Temperature measurement in grinding processes is generally possible by measuring conducted or radiated heat [15], where methods using heat conduction typically apply thermocouples and methods measuring radiation use infrared sensors, often in combination with fibers. Thermocouples are mainly integrated into the (stationary) workpiece and an average temperature is measured; however, single-grain contact detection is not possible. Temperatures of single-grain contacts were first captured applying an infrared radiation pyrometer by Ueda et al. [16] who thoroughly analyzed the method and stated it was suitable for measuring highly dynamic temperatures of small objects. A single-grain scratching setup for measurement of the grain flash temperature during cutting of Ti6Al4V with a diamond, in which the fiber was placed below the diamond and therefore measured temperature conducted or radiated through the gain, was recently introduced [17]. The grains are brazed onto a pin and are significantly larger than those applied in diamond wire sawing.

Only a few publications with relevance to modelling the flash temperature in grinding are available. An approach for modelling temperatures during grinding is based on kinematic conditions that showed satisfactory agreement with experiments [18] but considered the temperature of the workpiece and is therefore much lower than the flash temperature observed in this study.
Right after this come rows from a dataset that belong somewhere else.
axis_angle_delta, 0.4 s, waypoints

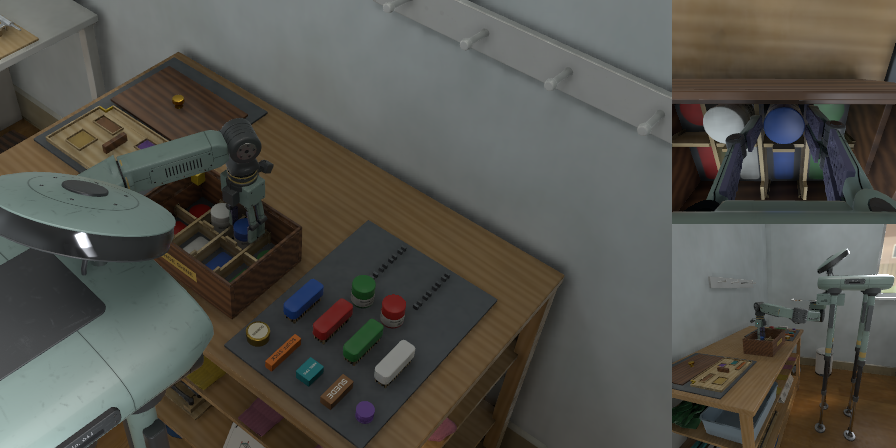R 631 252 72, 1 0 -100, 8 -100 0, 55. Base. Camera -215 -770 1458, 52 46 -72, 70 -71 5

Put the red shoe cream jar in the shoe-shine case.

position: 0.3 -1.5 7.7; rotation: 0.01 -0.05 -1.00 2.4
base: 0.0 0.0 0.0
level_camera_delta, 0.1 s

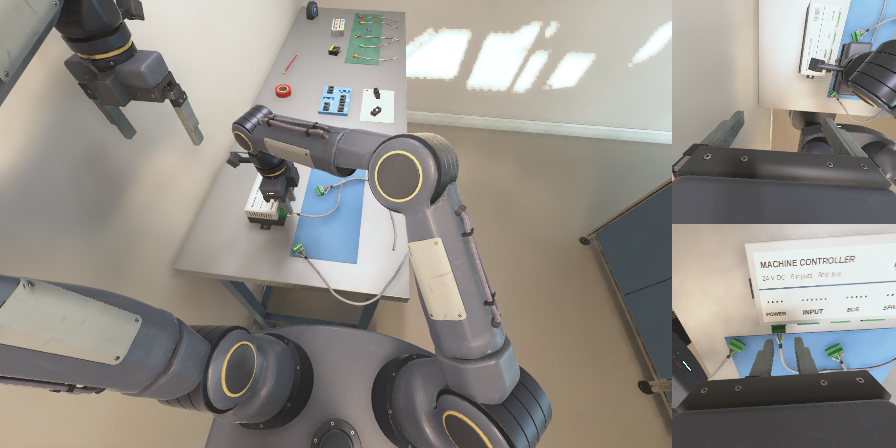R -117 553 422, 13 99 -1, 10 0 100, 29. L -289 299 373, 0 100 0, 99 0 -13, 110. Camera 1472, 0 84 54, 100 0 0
Modelling the flash temperature of single-grain scratching by means of finite element models in 2D [19] and the chip flash temperature in 3D [20] showed good agreement with respectively analytical and experimental results. The modelling approach taken in this study builds upon the work of Archard [4], Carslaw and Jaeger [21], and Jaeger [22] which are presented in Section 3.
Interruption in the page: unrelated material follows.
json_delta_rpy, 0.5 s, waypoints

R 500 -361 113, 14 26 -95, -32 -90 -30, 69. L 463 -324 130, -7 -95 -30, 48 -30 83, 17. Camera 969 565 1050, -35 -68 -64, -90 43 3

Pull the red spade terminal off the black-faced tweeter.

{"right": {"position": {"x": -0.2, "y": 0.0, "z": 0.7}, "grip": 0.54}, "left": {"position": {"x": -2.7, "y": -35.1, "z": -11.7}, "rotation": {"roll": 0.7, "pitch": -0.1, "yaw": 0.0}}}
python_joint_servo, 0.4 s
To date, there are no experimental setups, results, or analytic models available for the thermal characterization of the contact zone in the wire sawing process. This work presents a novel experimental setup, designed to conduct high-speed grain scratching experiments with long contact lengths and measurement of process forces and flash temperatures in the cutting region along with the respective measurement methods. Furthermore, a flash temperature model is presented with its experimental validation and the results are discussed. The model relates flash temperatures with geometric grain-workpiece contact and sliding velocity. It can therefore be used to estimate temperatures for wear modelling when using a kinematic modelling approach to determine the interaction between grain and workpiece. Formula symbols used to derive the model are presented in Table 1.
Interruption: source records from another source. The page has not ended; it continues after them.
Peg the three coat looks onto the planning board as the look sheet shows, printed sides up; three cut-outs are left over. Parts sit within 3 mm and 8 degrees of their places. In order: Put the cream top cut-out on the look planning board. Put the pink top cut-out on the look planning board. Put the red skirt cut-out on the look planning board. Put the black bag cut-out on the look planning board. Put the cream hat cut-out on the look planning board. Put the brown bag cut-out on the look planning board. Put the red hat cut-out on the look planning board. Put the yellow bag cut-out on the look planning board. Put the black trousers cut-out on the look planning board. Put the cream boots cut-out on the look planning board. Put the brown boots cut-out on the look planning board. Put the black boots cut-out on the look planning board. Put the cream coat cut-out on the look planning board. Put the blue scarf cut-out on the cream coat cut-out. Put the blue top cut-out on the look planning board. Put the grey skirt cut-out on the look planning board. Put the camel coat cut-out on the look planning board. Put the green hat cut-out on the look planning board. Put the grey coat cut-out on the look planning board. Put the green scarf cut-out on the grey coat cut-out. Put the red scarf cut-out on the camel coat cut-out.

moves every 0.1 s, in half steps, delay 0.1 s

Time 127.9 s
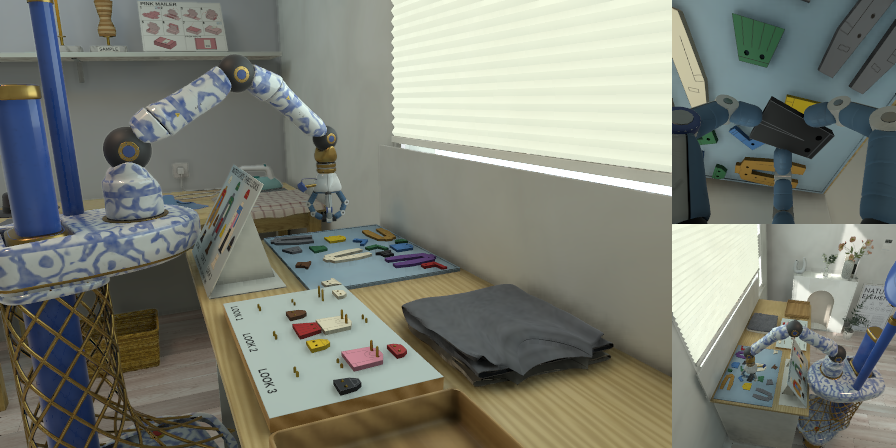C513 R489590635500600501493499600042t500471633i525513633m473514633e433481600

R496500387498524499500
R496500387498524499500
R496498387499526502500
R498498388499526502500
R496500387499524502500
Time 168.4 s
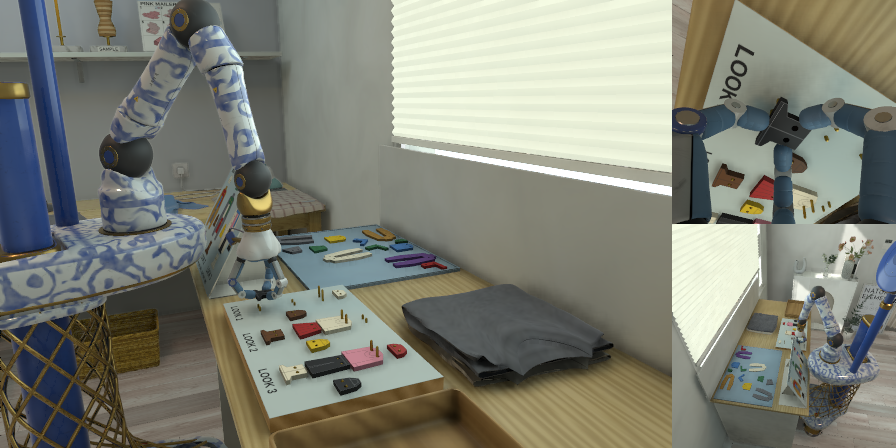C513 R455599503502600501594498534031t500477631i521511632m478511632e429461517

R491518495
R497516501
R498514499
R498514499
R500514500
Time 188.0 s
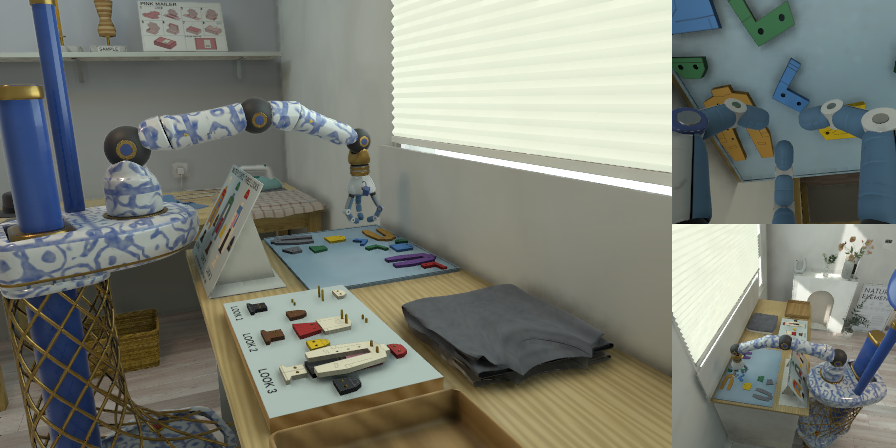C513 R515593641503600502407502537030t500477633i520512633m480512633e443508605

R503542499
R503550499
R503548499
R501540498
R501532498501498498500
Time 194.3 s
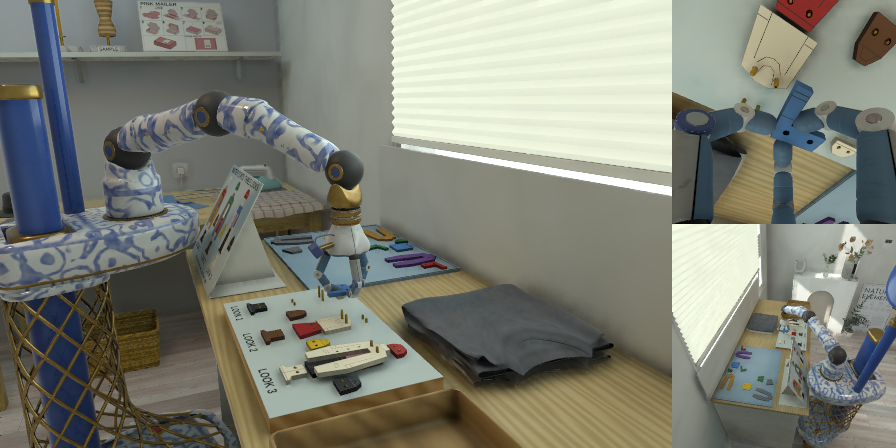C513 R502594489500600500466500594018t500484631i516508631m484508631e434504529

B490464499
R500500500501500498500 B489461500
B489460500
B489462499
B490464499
2 Experimental setup and method

The overview of the scratch test setup is presented in Fig. 1a and details of the tool are shown in Fig. 1b where the machine axes and position of the two-color fiber pyrometer are identified. The workpiece is rotating with an angular velocity ω and the tool is mounted on a force measurement platform and is stationary. The diamond wire is positioned and guided in the groove at the tip of the aluminum pin and is fixed at both ends. A single grain on the diamond wire is isolated at the top of the pin which has a tip radius of 0.5 mm. In Fig. 1c, a microscope image of the wire and pyrometer fiber is shown.

Fig. 1

a Overview of the scratch test setup. b Details of the pin and the position of the wire. c Alicona IFM image of the isolated grain on pin tip and fiber of the pyrometer

The setup is mounted on a Fehlmann Versa 825 5-axis milling machine. This machine fulfills requirements regarding stiffness and spindle speed required for the conduction of the experiment; the HSK63 spindle interface is suitable to hold an adapter clamping the heavy Si workpiece and safely fixing it at high spindle speeds. The force measurement system is composed of a Kistler MiniDyn Type 9256C1 3-component force dynamometer, Kistler Type 5080A charge amplifier, National Instruments NI 9222 analog-to-digital converter, and a measurement laptop with Labview software. A Fire-3 two-color fiber optic pyrometer is used to measure the temperatures. No coolant is applied. Optical measurement of the grain and the workpiece surface are performed using an Alicona Infinite Focus G4 microscope (IFM).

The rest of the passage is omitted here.